The journal is like a computer program. It is a sequence of instructions that constructs a result. As such, it would be fruitful to consider journal compression as a variation of peephole optimization. wikipedia
At a minimum a modified journal should construct the same story. A journal that fails this test would be defective. Sadly, there are pages in the federation with defective journals. A common culprit is careless construction of page json by import libraries including some I have written. Bugs in the early codebase and some rare failure cases that persist today are also at fault.
We rely on the journal to construct important points in the past history of a story. Any adjustment of the journal is tampering with this history but we can probably agree that tampering with unimportant history could be useful. One that use to show up a lot was adding a blank paragraph and then immediately deleting it. No historian will miss this. This, by the way, was a quirk of the text editor that has since been removed.
We commonly see strings of edits to one paragraph. A peephole rule might say that these can be compressed with no important loss of history. We might agree to only apply this rule when the edits are contiguous and within a short period of time, perhaps same day. Edits to a caption of an image is a variation of this string of edits where there is much to be gained by collapsing them making it appear as if the image were added with the caption in place.
Aside: Images and captions present numerous inefficiencies and compromises which will require more than journal compression before they meet all expectations.
An important principle for all optimizations might be that they not cross possession boundaries. When a page has changed hands we should accurately represent the story at the point of exchange. And we should preserve the fork actions that mark these transitions unless they are truly redundant.
I'm interested in how we might arrive at a set of useful and justified peephole optimizations that we might build into the wiki core javascript. Maybe these only run when a journal grows too large to save without them. Or maybe the most agreeable optimizations are applied on fork with belief that the gory details of authoring will be available at the source.
I'm also interested in how defective journals might be repaired.
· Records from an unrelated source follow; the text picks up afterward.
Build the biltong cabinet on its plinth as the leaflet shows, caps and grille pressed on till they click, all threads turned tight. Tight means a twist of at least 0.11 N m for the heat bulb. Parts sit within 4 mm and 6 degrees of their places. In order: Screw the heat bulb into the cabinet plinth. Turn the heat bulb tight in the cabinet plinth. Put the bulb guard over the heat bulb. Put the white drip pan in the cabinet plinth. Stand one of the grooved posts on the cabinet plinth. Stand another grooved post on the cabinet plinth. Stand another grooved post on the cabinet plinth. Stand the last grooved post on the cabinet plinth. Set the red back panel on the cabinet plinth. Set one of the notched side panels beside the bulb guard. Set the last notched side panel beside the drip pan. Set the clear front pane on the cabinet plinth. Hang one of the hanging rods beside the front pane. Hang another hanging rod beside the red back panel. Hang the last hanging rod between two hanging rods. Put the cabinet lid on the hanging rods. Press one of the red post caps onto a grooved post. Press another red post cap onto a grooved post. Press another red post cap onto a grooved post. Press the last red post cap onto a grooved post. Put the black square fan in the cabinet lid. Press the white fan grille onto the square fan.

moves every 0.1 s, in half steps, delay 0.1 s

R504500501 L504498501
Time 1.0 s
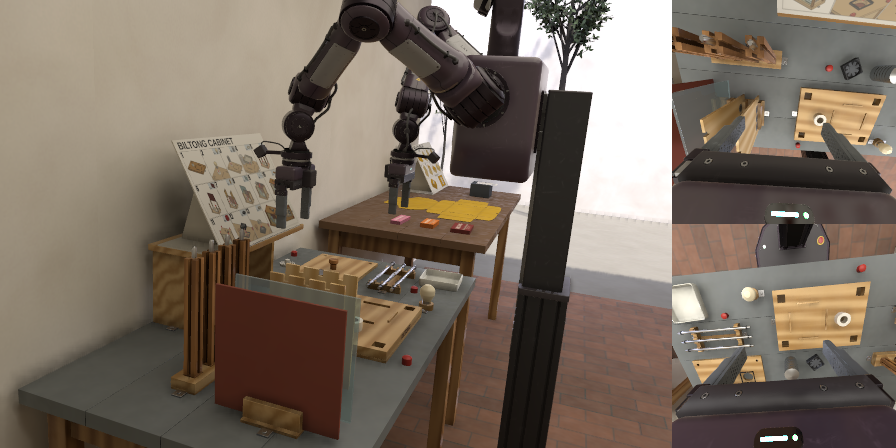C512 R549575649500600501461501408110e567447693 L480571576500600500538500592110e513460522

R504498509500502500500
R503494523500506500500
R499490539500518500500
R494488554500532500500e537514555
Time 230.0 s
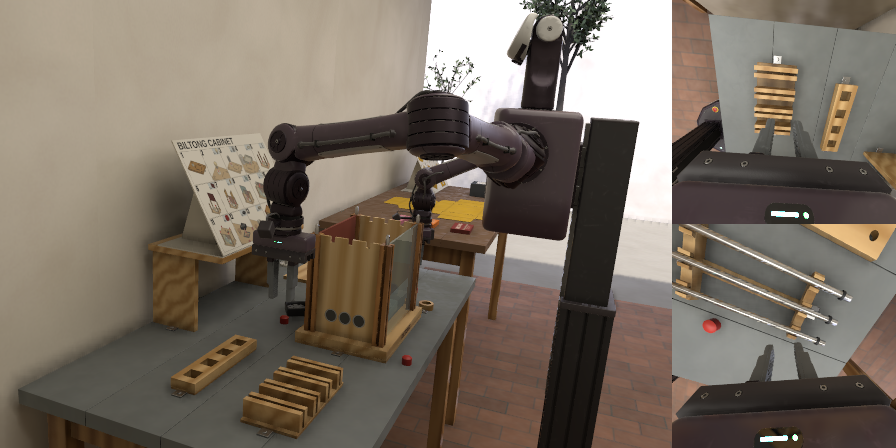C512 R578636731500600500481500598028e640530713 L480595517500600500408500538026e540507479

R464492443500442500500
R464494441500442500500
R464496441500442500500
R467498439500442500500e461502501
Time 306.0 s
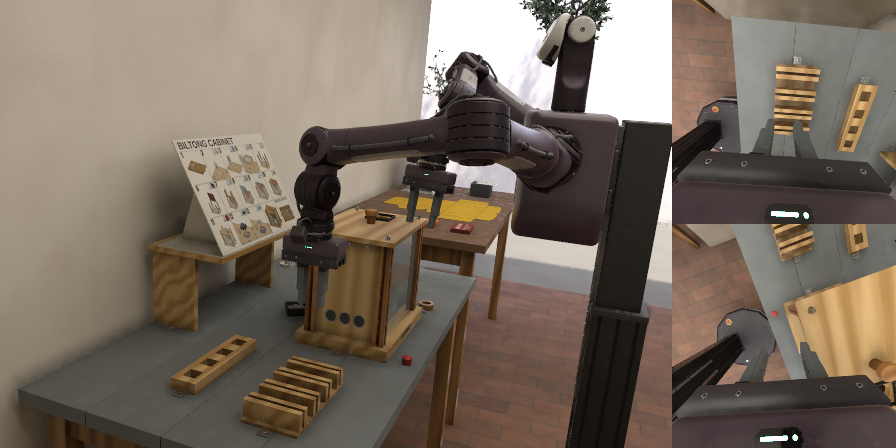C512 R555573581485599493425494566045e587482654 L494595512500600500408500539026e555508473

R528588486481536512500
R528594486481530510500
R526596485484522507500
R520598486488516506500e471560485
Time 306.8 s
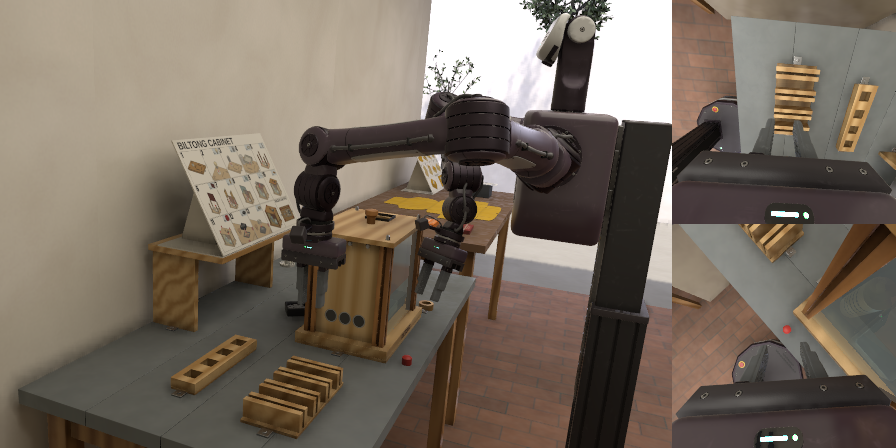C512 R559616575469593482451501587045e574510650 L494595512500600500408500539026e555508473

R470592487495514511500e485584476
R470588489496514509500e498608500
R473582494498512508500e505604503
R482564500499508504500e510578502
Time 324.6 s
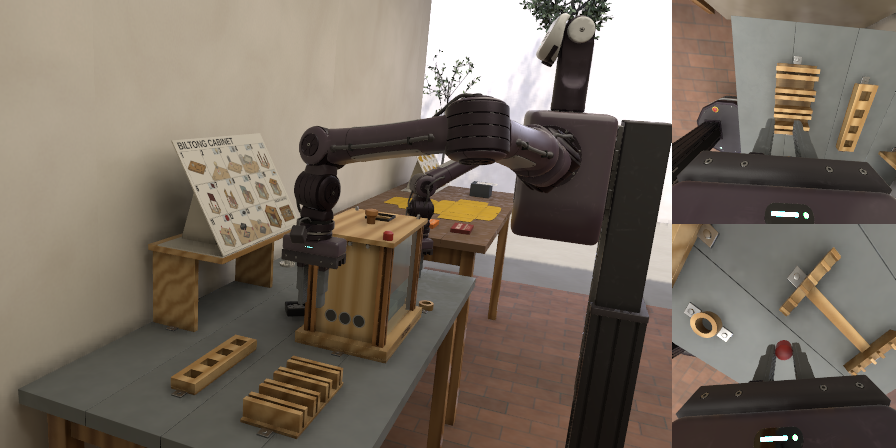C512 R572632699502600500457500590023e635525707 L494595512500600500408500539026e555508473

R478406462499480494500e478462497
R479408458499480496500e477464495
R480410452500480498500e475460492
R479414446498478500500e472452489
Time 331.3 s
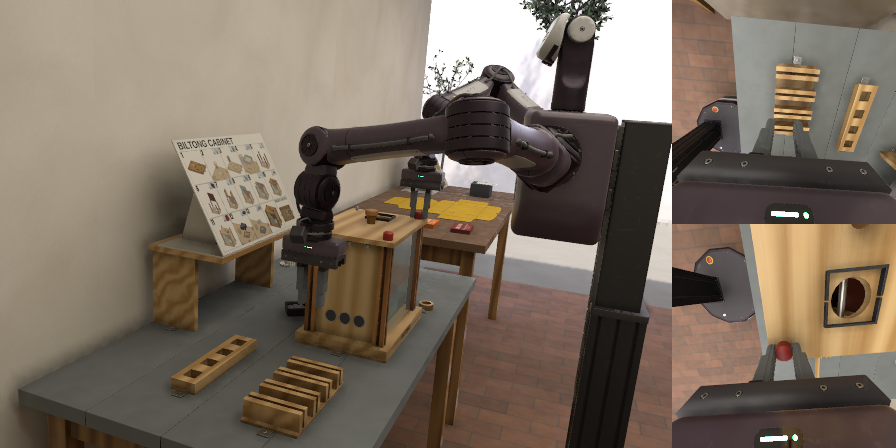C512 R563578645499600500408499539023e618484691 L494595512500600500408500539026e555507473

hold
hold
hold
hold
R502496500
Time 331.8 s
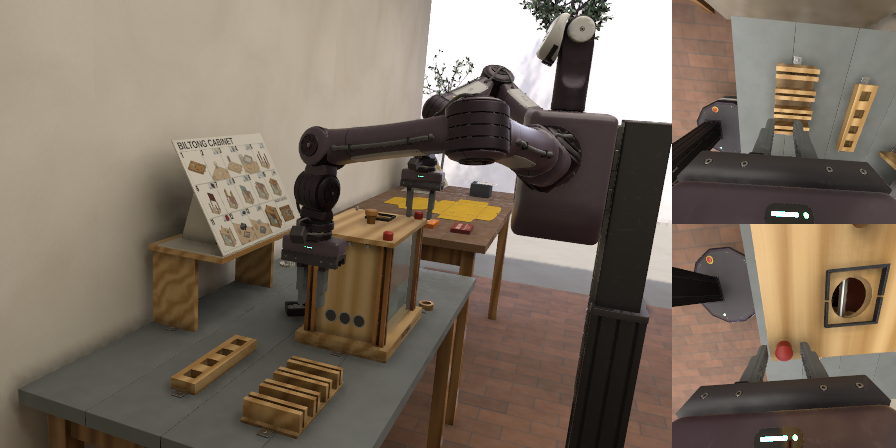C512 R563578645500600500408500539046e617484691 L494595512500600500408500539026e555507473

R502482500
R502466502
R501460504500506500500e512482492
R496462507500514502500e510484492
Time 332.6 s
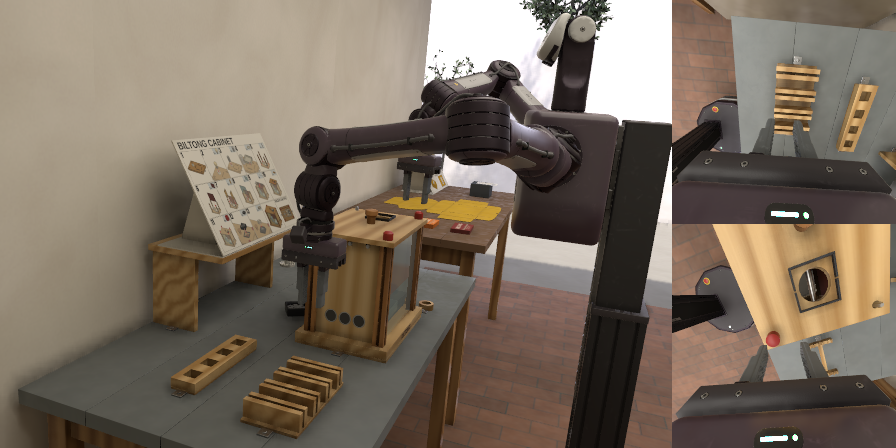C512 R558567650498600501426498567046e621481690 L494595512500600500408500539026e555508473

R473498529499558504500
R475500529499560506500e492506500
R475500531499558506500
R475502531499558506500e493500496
The simplest fix would be to discard the existing journal and replace it with one create action that includes the complete story. The required attributions could be tacked onto this so as to meet the cc requirement even if it does not tell an accurate history which has been mostly lost in this case anyway.
The federation is filled with test cases. A sweet little node application could spider the federation assessing the health and fitness of the journals it finds. This could be a testbed for assessing peephole optimizations though any result would depend on agreement as to what is important to preserve.
This thread first appeared in the matrix. riot
# Counterpoint
David Bovill reminds us that what the journal stores and how it is presented are two different things. The direction of conversation shifts.
The journal serves the reader who is confronted with divergent copies of an important work. Here interpreting the "population" is more important than the precise history of any individual. We also have the potential to construct "chimeric" pages by merging divergent journals.
There is code in the core, now three years old, that will handle dragging one journal on top of another. github
The merge logic was not robust enough to handle every journal it encountered. Further, the merged journals had properties unexpected of journals constructed sequentially.
We could consider the journal more like a genome than a program. We could say that whatever pleases the author of a mashup is correct. If we more completely model the competition of thoughts in the creative mind, we might be doing more service for the future than just keeping accurate records.
# Merge
Here is an example of a confusing journal from a recent merge: Social Library
- A few weeks ago I had forked this page and made a few additions. - Today I see that there is a newer version, a paragraph had been added. - I drag the journal with the new item to the left and drop it on my page's journal. They merge. - The new paragraph is added and the journal shows it. - I see this first as a ghost page, a fabrication that doesn't exist anywhere. - I like it so I fork it saving the mashup as my own.
There are problems.
The journal doesn't show any contributions as being my own. The journal shows two forks, both from the remote, but no fork showing my own site since the remote author did not fork my first improvements.
The two pages share the same last edit so they show as 'same' in twins and recent changes. This makes more sense than saying one is newer than the other but same implies more similarity than exists.